Having stated that the threat to low-skilled and mid-skilled labor categories is imminent, it seems to me that there is complacency on the high-skilled labor category. The general consensus is that high-skilled jobs will continue its strong growth. While I don’t argue that this consensus is wrong, one should, however, employ caution in prophesies such as these. Computers are increasingly doing tasks that had once been deemed impossible to be automated. Let’s take a look at some examples, where smart machines are doing high-skilled jobs.

Robojournalism

A surprising amount of what we read in newspapers and journals are actually written by computers with no human aid. Robojournalism was brought to people’s attention by “Quakebot”, a program written by Ken Schwencke. Quakebot wrote the first news article about the Mar-2014 earthquake off the Pacific Coast. This was not the first time a computer was employed to write news posts. But since then, robojournalism has gained momentum. Soon after, Associated Press announced that “the majority of U.S. corporate earnings stories for our business news report will eventually be produced using automation technology.” AP and Yahoo use a program called Wordsmith, developed by Automated Insights.

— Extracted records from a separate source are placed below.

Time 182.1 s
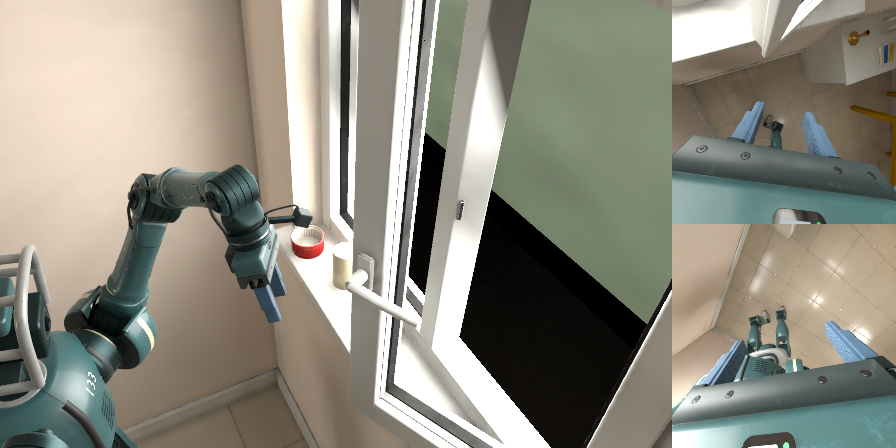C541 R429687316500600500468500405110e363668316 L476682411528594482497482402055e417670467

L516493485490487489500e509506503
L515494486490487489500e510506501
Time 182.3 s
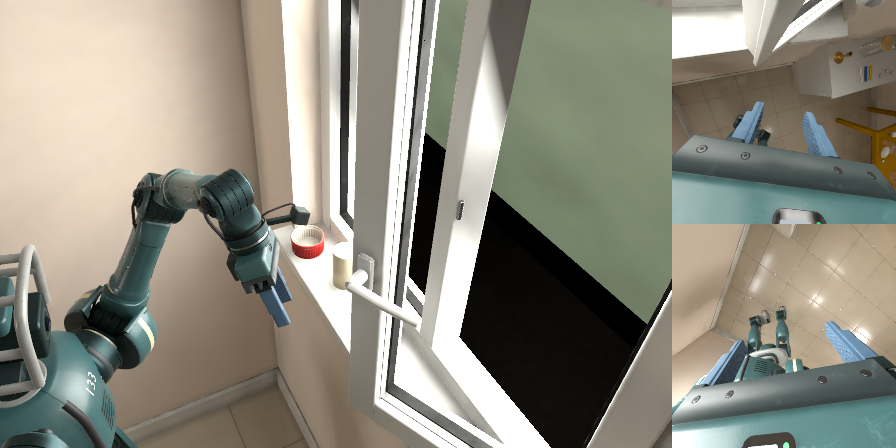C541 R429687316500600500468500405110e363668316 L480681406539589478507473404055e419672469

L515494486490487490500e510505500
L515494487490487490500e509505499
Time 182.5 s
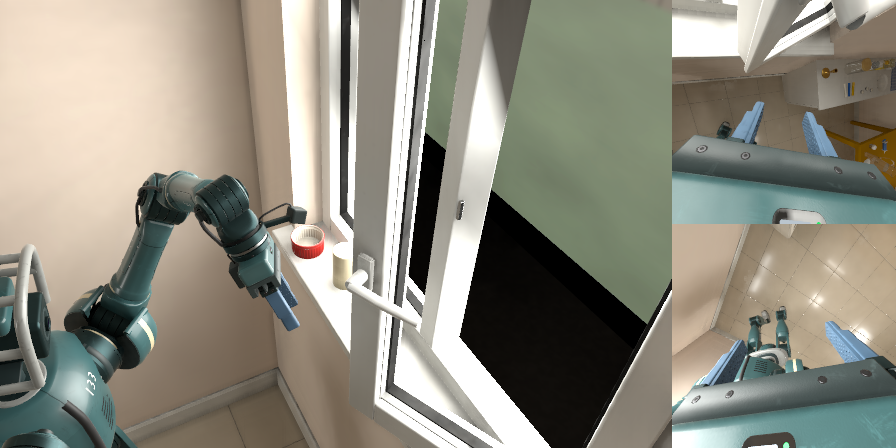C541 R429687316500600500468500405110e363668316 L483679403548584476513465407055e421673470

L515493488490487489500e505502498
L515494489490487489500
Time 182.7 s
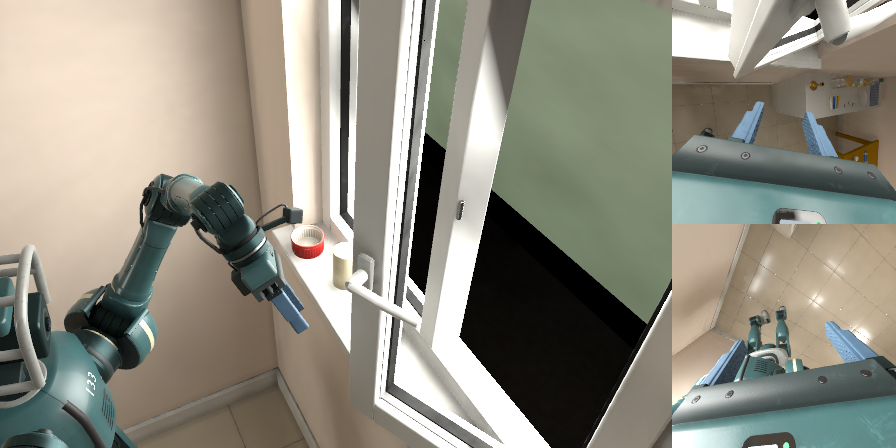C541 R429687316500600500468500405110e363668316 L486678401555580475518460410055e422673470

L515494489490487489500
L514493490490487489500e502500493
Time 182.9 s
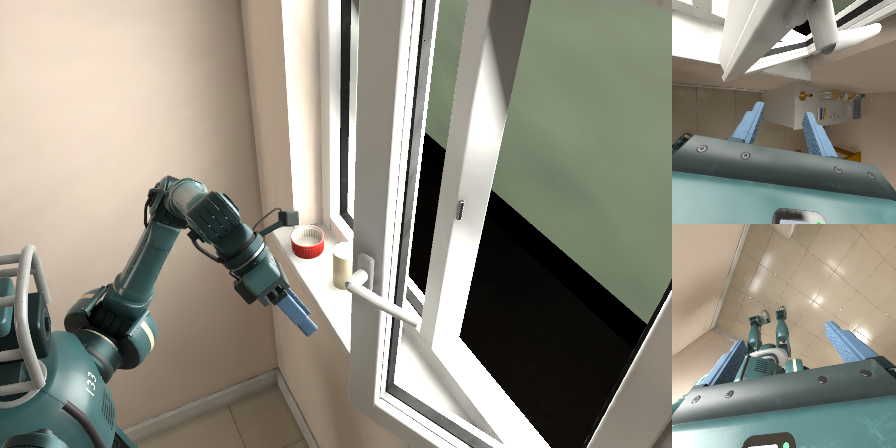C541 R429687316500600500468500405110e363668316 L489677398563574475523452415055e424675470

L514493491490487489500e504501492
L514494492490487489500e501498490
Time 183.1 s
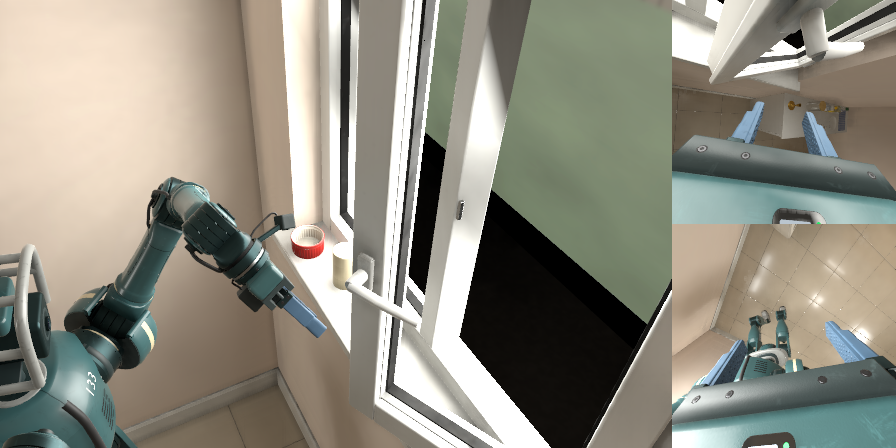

A particularly interesting case study is that of a Chicago-based company called Narrative Science They developed a piece of software called “Quill”, and similar to the earlier examples, this is a Natural Language Generator (NLG) platform that can process data, mostly in numerical format, and convert it into perfectly written narratives to be consumed by humans. Narrative Science started off by commercializing a research project at Northwestern University. It was first adopted to be used by sports channels and websites to report headlines for baseball games. It did so just by looking at the numbers. Take a look at this text that Quill generated:

Tuesday was a great day for W. Roberts, as the junior pitcher threw a perfect game to carry Virginia to a 2-0 victory over George Washington at Davenport Field.

Twenty-seven Colonials came to the plate and the Virginia pitcher vanquished them all, pitching a perfect game. He struck out 10 batters while recording his momentous feat. Roberts got Ryan Thomas to ground out for the final out of the game.

http://deadspin.com/5787397/we-heard-from-the-robot-and-it-wrote-a-better-story-about-that-perfect-game

This is an excerpt straight from Quill – no human literary intervention. This is just by parsing the box score of the game.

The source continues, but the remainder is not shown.